Growing in volume by the hour, big data is everywhere. Just reflect for a moment on the many forms of data we use regularly as a modern society:
- Satellite aerial imagery
- Global positioning
- Atmospheric weather data
- Surveillance security video
- Silly cat videos on YouTube
as well as content from social media and websites, to name a few. The possibilities and formats are many. Some predict that the quantity of data in the world will increase by 40% every year.
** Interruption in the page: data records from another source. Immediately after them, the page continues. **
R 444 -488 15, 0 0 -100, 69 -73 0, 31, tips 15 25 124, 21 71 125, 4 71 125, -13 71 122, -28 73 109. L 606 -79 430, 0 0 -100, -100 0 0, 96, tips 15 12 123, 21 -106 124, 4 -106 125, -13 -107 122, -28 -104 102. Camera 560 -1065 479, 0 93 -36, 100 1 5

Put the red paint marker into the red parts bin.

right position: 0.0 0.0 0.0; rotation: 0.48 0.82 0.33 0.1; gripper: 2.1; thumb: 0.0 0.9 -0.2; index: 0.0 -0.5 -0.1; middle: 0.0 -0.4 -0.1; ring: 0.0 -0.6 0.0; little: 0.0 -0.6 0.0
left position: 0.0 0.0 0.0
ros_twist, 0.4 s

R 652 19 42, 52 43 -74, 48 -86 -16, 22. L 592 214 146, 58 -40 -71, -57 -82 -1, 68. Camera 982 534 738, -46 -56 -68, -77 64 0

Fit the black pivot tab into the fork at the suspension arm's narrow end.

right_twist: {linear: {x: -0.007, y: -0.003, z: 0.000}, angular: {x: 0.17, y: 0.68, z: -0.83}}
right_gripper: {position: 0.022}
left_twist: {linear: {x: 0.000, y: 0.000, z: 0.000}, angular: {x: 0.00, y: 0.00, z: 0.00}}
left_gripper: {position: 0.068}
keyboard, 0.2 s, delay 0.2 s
Consider the reference from IDC Research that the information published within the last 10 years is equal to all of the information published since the dawn of the printing press and you start to understand the enormous growth in data.
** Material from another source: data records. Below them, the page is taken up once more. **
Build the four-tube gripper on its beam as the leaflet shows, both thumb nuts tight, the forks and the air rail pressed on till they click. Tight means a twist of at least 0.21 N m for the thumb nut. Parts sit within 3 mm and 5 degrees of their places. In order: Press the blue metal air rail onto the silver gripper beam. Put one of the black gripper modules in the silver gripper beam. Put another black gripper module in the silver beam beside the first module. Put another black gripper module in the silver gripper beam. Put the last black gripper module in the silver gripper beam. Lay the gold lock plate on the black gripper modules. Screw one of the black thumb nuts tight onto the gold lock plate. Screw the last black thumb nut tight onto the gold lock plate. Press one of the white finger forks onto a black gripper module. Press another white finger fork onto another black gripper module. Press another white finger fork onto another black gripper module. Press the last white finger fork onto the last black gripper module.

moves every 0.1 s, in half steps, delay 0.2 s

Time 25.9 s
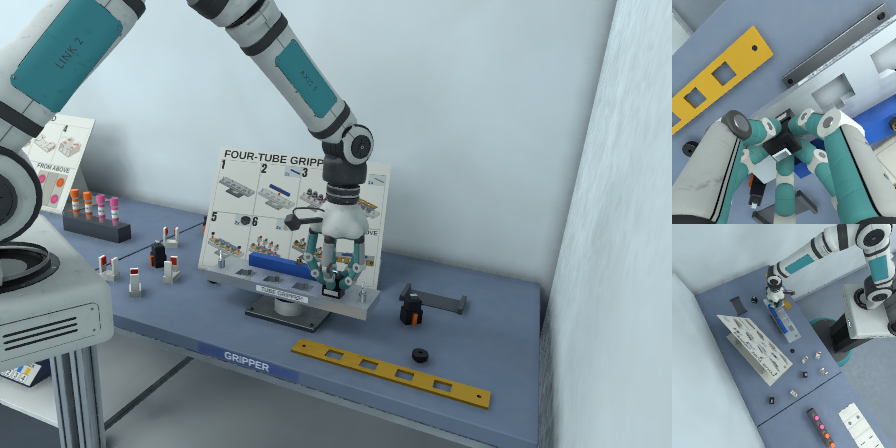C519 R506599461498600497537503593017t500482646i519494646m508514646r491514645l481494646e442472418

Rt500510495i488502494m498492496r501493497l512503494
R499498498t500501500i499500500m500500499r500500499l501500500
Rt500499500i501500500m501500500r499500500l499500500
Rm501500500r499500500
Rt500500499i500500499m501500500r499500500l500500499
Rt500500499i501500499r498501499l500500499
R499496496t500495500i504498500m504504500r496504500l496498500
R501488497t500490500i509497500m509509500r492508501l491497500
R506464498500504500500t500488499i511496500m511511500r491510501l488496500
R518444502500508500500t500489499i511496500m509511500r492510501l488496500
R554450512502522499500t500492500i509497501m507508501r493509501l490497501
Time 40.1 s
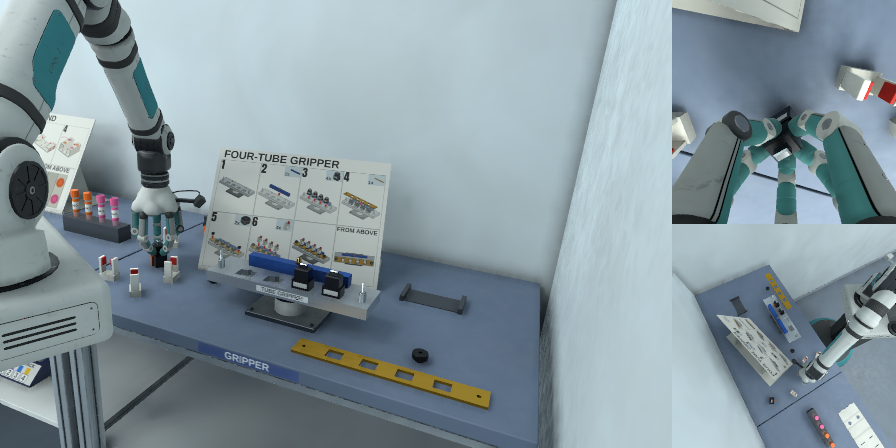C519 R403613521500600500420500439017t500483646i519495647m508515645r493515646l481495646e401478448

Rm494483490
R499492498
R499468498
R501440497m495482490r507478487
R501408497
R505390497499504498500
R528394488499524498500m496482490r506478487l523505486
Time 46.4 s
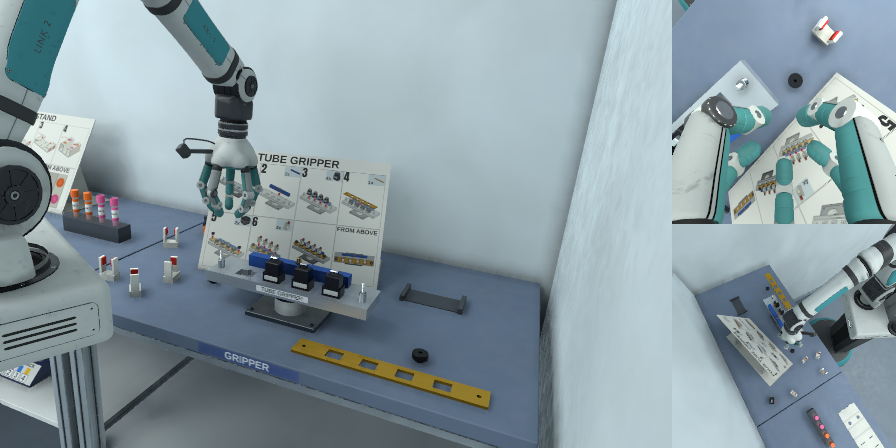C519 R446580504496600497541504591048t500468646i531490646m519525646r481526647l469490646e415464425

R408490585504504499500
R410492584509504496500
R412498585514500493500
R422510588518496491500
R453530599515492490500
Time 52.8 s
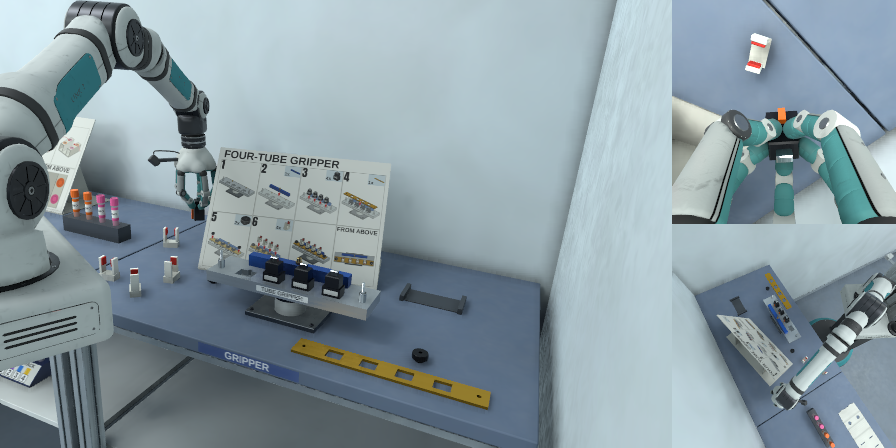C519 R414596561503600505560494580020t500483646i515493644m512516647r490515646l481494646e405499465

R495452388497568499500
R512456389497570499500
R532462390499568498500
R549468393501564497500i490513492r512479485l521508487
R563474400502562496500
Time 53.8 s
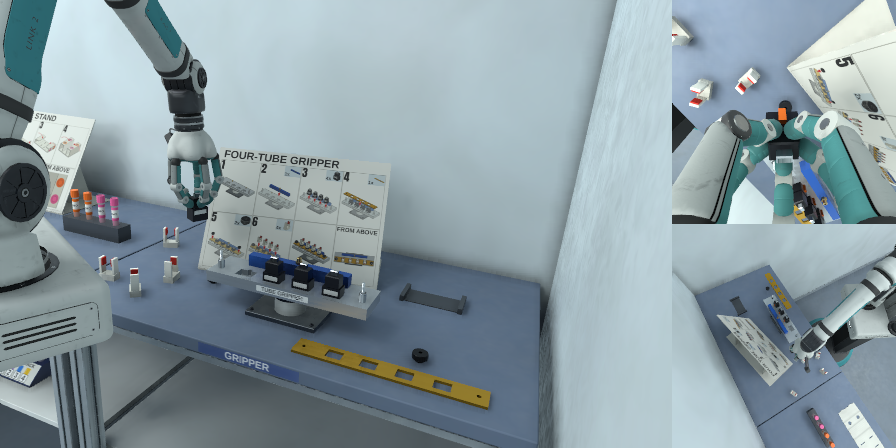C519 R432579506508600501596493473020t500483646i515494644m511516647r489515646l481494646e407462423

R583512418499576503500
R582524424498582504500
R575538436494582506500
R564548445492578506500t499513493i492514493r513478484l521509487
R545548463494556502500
It will come as no surprise that a primary characteristic of big data is the enormous volume of information involved. An ever-changing value, what is considered “big” today at 1000 Exabytes of data may be considered an ordinary volume come tomorrow. Indiscriminately tracking and recording, the data generated is of a scale and scope beyond the ability of today’s software tools to manage, process or interpret.
The Unique Challenges of Unstructured Data
There are two main players in this “beast” that is big data. What is known as “structured” data has been collected by agencies and corporations for years and is typically stored in databases on site as part of a tightly managed and centralized system. Think of the large mass of information routinely gathered by corporations in the form of client profiles or customer purchasing patterns as a good example. In contrast, unstructured data is widely distributed (note the downloadable data on the websites of USGS, USACE, NASA and others), constantly changing in real time, and managed by a radically different (often Hadoop-based) infrastructure. The greatest challenge for the field of engineering, and any industry for that matter, is to develop the capacity to use big data, particularly unstructured data, in a way that advances the engineering process.
Big Data and New Frontiers in Engineering
In a recent article published in ASFPM’s newsletter (Oct 2015), Emeritus Director Larry Larson points out the need to collect, store and provide engineering practitioners with standardized, usable data. Because of the public safety and health considerations that are involved in floodplain planning, he argues that we have an ethical duty to incorporate, to the greatest extent possible, big data in project planning. Decision-making that draws on all possible sources of information would ultimately result in better mitigation plans, more accurate analyses of structural damage, and better cost benefit forecasts.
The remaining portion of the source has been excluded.